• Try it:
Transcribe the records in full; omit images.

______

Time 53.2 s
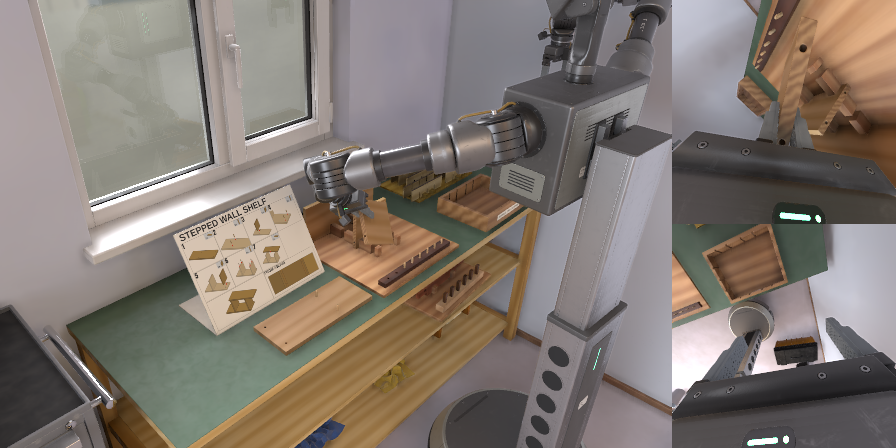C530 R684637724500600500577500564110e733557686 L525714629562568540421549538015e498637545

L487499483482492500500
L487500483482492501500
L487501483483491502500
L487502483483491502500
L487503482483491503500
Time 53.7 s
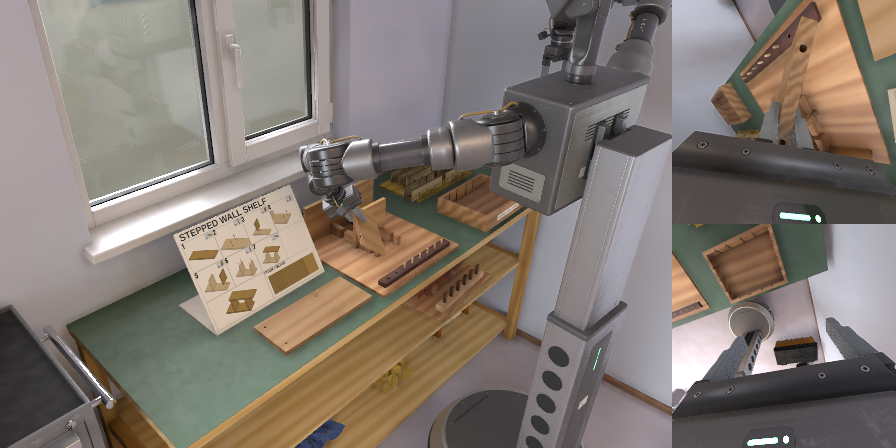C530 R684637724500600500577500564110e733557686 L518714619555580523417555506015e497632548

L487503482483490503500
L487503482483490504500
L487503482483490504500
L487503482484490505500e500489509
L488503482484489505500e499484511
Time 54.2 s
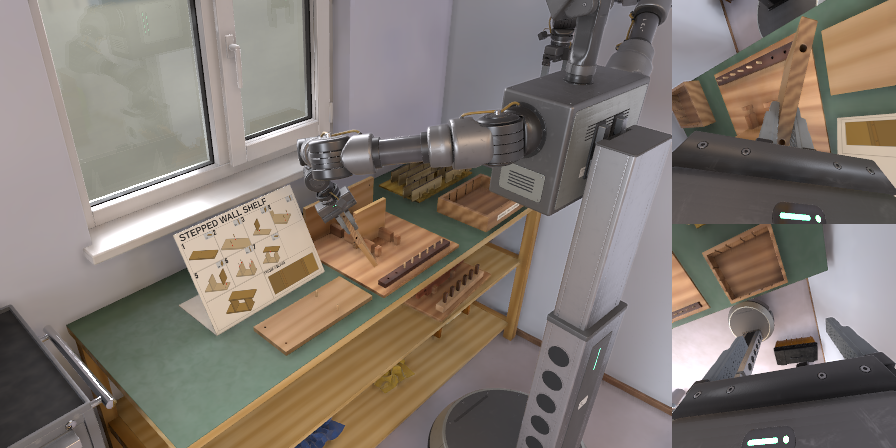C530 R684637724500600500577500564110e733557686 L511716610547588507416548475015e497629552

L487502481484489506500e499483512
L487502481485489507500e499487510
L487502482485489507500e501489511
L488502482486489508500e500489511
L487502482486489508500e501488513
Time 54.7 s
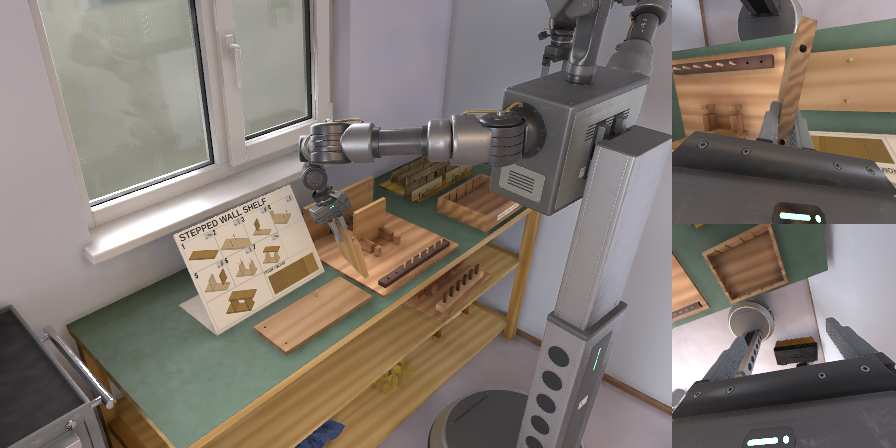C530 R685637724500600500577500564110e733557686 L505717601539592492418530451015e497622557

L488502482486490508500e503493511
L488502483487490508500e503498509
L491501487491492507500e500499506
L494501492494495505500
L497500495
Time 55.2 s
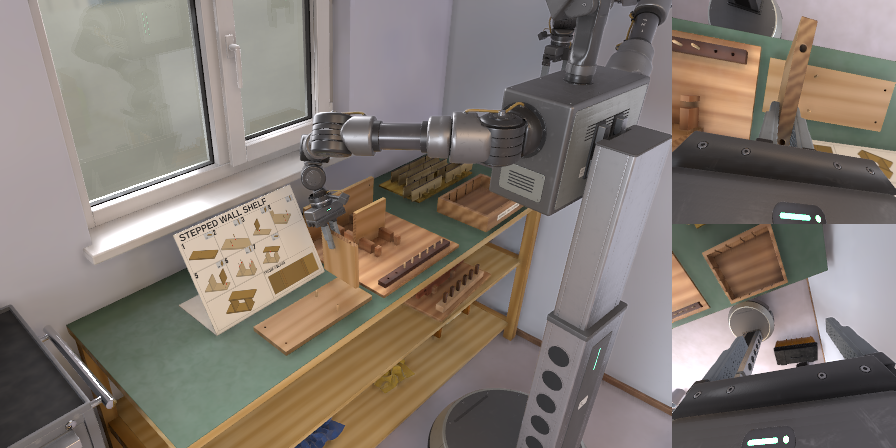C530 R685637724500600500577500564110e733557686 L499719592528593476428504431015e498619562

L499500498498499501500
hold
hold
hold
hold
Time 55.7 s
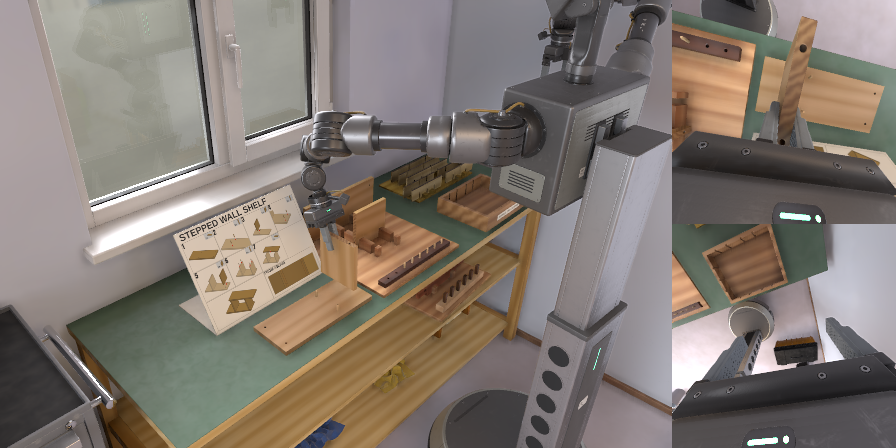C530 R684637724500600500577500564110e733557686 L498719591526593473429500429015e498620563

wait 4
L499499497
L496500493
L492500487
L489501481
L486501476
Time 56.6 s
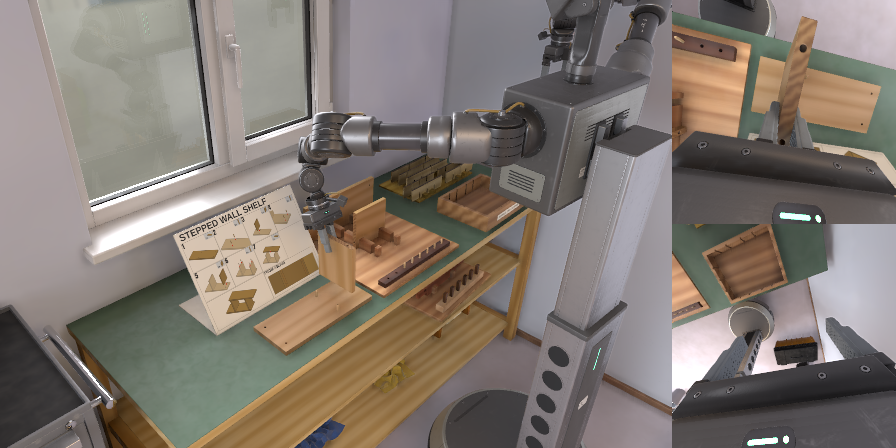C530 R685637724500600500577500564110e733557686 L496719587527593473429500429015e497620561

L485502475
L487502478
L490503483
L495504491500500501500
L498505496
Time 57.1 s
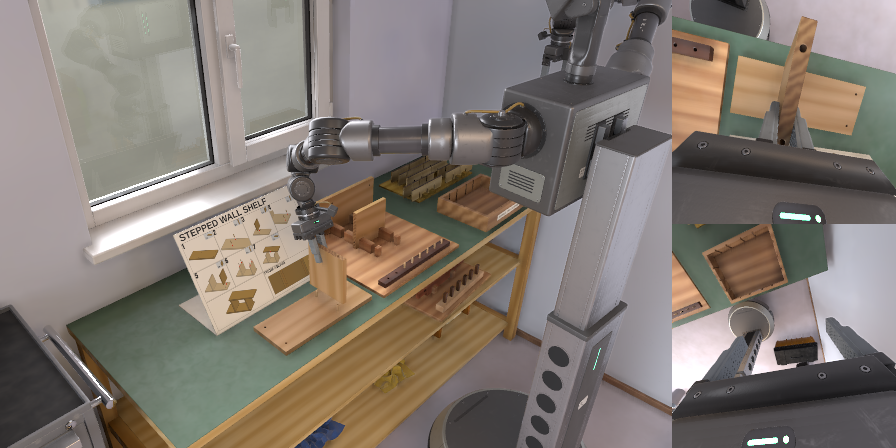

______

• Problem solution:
Time 53.2 s
C530 R684637724500600500577500564110e733557686 L525714629562568540421549538015e498637545

L487499483482492500500
L487500483482492501500
L487501483483491502500
L487502483483491502500
L487503482483491503500
Time 53.7 s
C530 R684637724500600500577500564110e733557686 L518714619555580523417555506015e497632548

L487503482483490503500
L487503482483490504500
L487503482483490504500
L487503482484490505500e500489509
L488503482484489505500e499484511
Time 54.2 s
C530 R684637724500600500577500564110e733557686 L511716610547588507416548475015e497629552

L487502481484489506500e499483512
L487502481485489507500e499487510
L487502482485489507500e501489511
L488502482486489508500e500489511
L487502482486489508500e501488513
Time 54.7 s
C530 R685637724500600500577500564110e733557686 L505717601539592492418530451015e497622557

L488502482486490508500e503493511
L488502483487490508500e503498509
L491501487491492507500e500499506
L494501492494495505500
L497500495
Time 55.2 s
C530 R685637724500600500577500564110e733557686 L499719592528593476428504431015e498619562

L499500498498499501500
hold
hold
hold
hold
Time 55.7 s
C530 R684637724500600500577500564110e733557686 L498719591526593473429500429015e498620563

wait 4
L499499497
L496500493
L492500487
L489501481
L486501476
Time 56.6 s
C530 R685637724500600500577500564110e733557686 L496719587527593473429500429015e497620561

L485502475
L487502478
L490503483
L495504491500500501500
L498505496
Time 57.1 s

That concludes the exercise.